(56a) Past and Future of Modeling and Simulation for Plasma Processing

A pervasive feature of plasma processing is the great disparity of length and time scales that must be treated. Length scales range from the reactor (10s of cm), to the sheath (100s of microns), to the surface features (nm), to the lattice spacing (Angstroms). Time scales range from events happening on the surface right after ion bombardment (ps), to the plasma frequency (ns), to the gas residence time (10s of ms), to surface profile evolution (min). Judicious approximations must be made to ?separate? these disparate processes. At the same time, intimate ?two-way? coupling among some of these processes can make the problem extremely complicated.

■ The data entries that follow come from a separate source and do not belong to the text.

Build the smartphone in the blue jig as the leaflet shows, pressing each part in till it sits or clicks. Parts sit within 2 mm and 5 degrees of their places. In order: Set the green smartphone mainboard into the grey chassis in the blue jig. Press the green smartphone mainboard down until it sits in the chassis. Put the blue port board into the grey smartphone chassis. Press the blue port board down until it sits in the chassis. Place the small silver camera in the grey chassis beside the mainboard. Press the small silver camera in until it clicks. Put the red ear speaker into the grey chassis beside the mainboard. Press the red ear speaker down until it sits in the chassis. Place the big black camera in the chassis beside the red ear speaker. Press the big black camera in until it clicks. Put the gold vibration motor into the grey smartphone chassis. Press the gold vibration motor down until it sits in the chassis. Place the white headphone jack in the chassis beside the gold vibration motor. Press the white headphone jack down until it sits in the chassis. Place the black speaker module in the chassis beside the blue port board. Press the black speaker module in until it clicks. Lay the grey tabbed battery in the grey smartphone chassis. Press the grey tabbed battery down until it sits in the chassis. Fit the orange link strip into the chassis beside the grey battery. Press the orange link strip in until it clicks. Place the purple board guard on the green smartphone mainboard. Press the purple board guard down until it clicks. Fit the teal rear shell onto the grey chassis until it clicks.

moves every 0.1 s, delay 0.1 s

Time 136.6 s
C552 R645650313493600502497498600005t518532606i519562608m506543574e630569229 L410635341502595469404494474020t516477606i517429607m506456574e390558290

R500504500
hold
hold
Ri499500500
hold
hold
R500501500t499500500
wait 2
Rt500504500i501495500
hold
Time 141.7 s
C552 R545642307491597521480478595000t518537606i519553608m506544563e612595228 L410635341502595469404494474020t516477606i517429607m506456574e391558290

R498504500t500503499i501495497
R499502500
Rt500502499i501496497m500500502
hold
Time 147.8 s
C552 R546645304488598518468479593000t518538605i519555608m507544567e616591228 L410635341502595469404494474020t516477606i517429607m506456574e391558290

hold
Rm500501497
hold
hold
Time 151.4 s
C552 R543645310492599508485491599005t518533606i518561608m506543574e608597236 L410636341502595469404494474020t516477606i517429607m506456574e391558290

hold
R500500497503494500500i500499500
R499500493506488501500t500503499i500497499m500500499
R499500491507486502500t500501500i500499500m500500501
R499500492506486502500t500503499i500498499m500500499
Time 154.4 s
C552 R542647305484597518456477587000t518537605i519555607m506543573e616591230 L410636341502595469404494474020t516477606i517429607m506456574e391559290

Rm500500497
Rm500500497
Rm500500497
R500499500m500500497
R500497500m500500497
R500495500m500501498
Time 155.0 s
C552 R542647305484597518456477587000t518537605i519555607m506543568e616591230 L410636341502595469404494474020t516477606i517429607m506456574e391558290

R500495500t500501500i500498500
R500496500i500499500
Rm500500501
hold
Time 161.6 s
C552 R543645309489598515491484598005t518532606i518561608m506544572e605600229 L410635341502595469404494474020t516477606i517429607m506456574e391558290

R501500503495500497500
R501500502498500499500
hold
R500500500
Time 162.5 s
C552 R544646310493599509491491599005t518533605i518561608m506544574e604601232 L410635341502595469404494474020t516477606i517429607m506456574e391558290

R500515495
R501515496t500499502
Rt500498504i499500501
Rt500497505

Over the past 25 years, plasma reactor modeling and simulation has evolved from low-dimensional (0-D and 1-D) models with almost no chemistry, to full 3-D simulations including electromagnetics and fairly realistic chemistries. Similarly, feature profile evolution simulations have progressed from the rather primitive ?string model? to full 3-D Monte Carlo-based simulations. At the same time, molecular simulations (primarily Molecular Dynamics) have provided a wealth of information on surface processes influenced by energetic ion bombardment.

This paper will review the progress made in modeling and simulation of plasma processes over the years and discuss the challenges that are facing the field moving forward.